Tale Decreto ha recepito la normativa comunitaria, eliminando la possibilità per le società di gestione del risparmio di delegare al depositario il calcolo del valore delle parti degli OICR (o calcolo del NAV) secondo il “modello dell’affidamento”. Tale attività, infatti, può ora essere svolta dal depositario per conto del gestore soltanto secondo il “regime di esternalizzazione”.

L’Agenzia delle Entrate si era pronunciata nel 2013 nel senso che, nel caso di un corrispettivo concordato in maniera unitaria rispetto ai servizi di vario tipo resi dalla banca depositaria, l’incidenza delle prestazioni imponibili Iva rispetto alle prestazioni esenti da imposta potesse essere quantificata nella misura del 28,3 % del corrispettivo stesso.

Il dubbio posto all’attenzione dell’Agenzia delle Entrate dalle Associazioni istanti riguarda la percentuale da prendere ora in considerazione. Si domandano, infatti, se tale percentuale sia mutata alle luce dell’intervento normativo che, come sopra anticipato, ha fatto sì che le prestazioni legate al calcolo del NAV debbano essere affidate alla banca depositaria esclusivamente secondo il modello di esternalizzazione e che, quindi, dal corrispettivo complessivamente previsto per i servizi in affidamento debbano essere esclusi i servizi connessi al NAV.

La conclusione espressa dall’Agenzia delle Entrate nella Risoluzione del 6 aprile 2018 è che la percentuale di imponibilità del 28,3 % non possa considerarsi più adeguata a quantificare le attività imponibili Iva rispetto alla totalità delle attività effettuate dalle banche depositarie.
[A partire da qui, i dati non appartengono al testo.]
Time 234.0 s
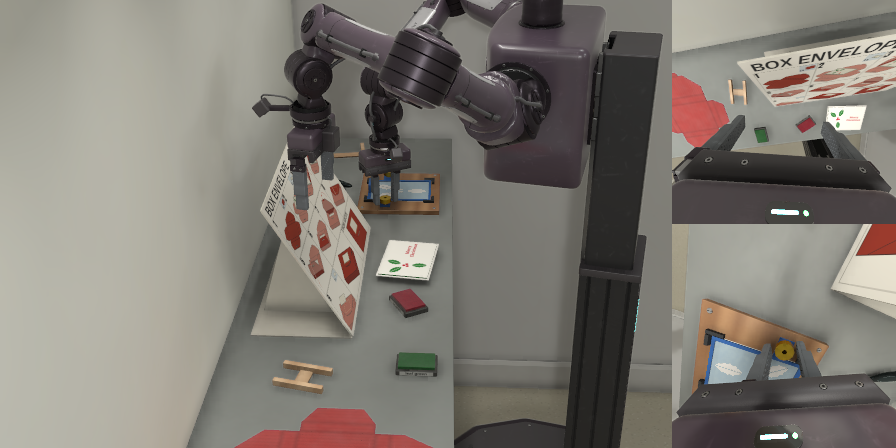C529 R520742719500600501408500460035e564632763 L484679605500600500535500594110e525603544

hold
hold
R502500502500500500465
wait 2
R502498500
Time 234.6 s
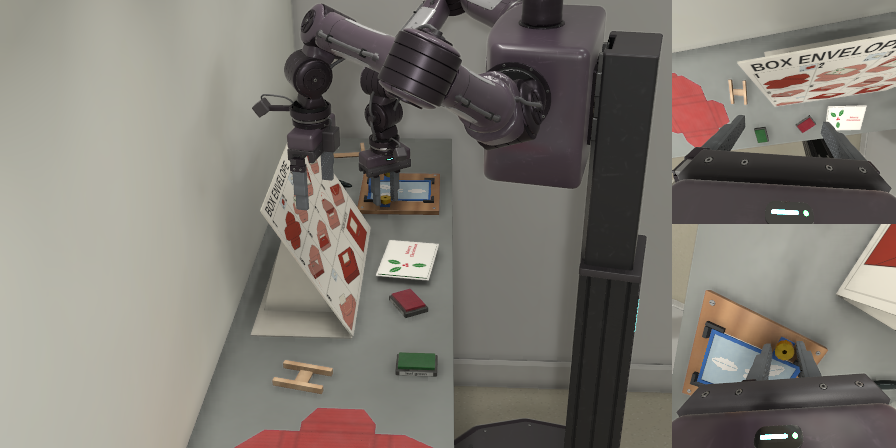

Questa percentuale, infatti, era frutto di un’analisi che includeva nella forfettizzazione anche il calcolo del NAV secondo il modello dell’affidamento.

Gli operatori, pertanto, dovranno attivarsi sia in sede di adeguamento delle convenzioni già esistenti tra le banche depositarie e le società di gestione del risparmio, sia in occasione della redazione di nuove convenzioni, per distinguere i corrispettivi pattuiti per i diversi servizi resi dalla banca depositaria, individuando specificamente i diversi servizi ed il regime Iva da applicare agli stessi.

L’Agenzia delle Entrate ha anche precisato che, data la situazione di incertezza, per il periodo d’imposta 2017, non saranno irrogabili sanzioni amministrative.